The Government has just announced a rise in National Insurance contributions with the aim of funding health and social care. This means higher costs for you each month. But because your employer is offering salary sacrifice (also known as salary exchange), you’ve got an easy way to reduce the increase. Opting into salary sacrifice takes just two minutes.
Read on for the lowdown on what salary sacrifice means, and how to make the switch.
What is the National Insurance rise?
From April 2022 – April 2023, employers and employees will pay 1.25% more National Insurance. After April 2023, a new Health and Social Care levy will be introduced. That’s 13.25% of your earnings between £9,568 and £50,270 and 3.25% on earnings above £50,270.
How does a salary sacrifice pension scheme work?
Salary sacrifice is the most tax-efficient way to pay into your pension. It’s a legitimate scheme: 85% of very large companies are using this method.
In a normal pension arrangement, your employer needs to contribute a minimum of 3% of your qualifying earnings into a workplace pension account, and you make up the rest to a minimum total contribution of 8%.

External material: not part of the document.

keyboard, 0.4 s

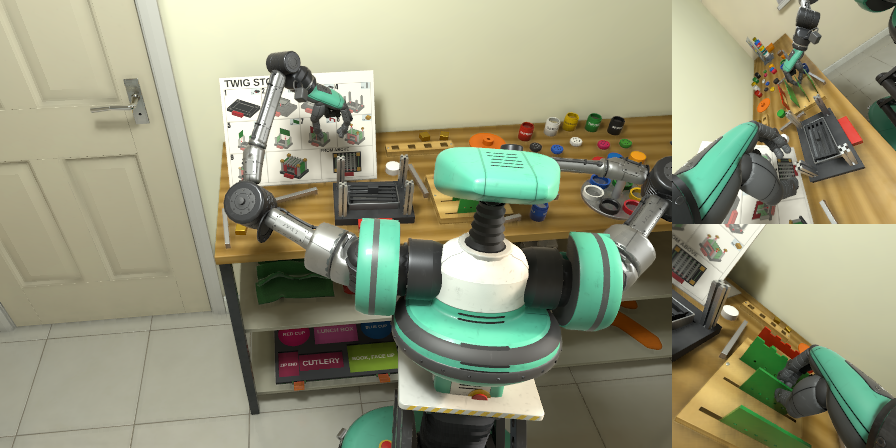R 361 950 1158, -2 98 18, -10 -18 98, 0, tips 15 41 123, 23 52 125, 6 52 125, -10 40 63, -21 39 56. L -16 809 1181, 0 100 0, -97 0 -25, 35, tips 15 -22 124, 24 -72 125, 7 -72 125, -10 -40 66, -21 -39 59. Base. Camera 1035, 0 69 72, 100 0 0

With salary sacrifice, you agree that your employer will pay the full total contribution on your behalf. In return, you ‘exchange’ or ‘sacrifice’ a portion of your salary equivalent to your usual contribution. The result is that your pension contribution is deducted BEFORE National Insurance tax is taken on your salary. This means you save 3.25-13.25% of your contribution amount under the new programme, depending on your tax bracket.
Example: how salary sacrifice cuts costs
Not paying National Insurance on your pension contribution will mean the increase in National Insurance is not as steep. If you increase your pension contributions, the amount you pay in National Insurance will go down even further, so you could end up paying even less than before – leaving you with more take-home pay.
Annual payments look like:
|National Insurance payments||Before NI rise||After NI rise||With salary sacrifice||With salary sacrifice and employee pension contributions at 9%|
|Employee on £45k||£4,252||£4,695||£4,438||£4,233|
Are there any downsides to salary sacrifice?
You should be aware of the implications of switching to salary sacrifice, and it’s a statutory duty for your employer to inform you. If you have a Maji account through your employer, you can find out all you need to know by logging in.
If you are getting, or planning to get, statutory benefits such as parental leave, it might be better to opt out during this period, as the amount you receive can be affected. You can do that with a couple of clicks on Maji, and opt back in with another few clicks when you want! Applying for a mortgage shouldn’t be an issue: the majority of mortgage lenders know about salary sacrifice and take this into account when making calculations.
How do I switch to a salary sacrifice pension?
Your employer is already offering you the opportunity to cut your National Insurance costs! All you need to do is log into your Maji account and opt in via your dashboard. Opting into salary sacrifice takes two minutes and you could end up cutting your costs by hundreds of pounds over the year.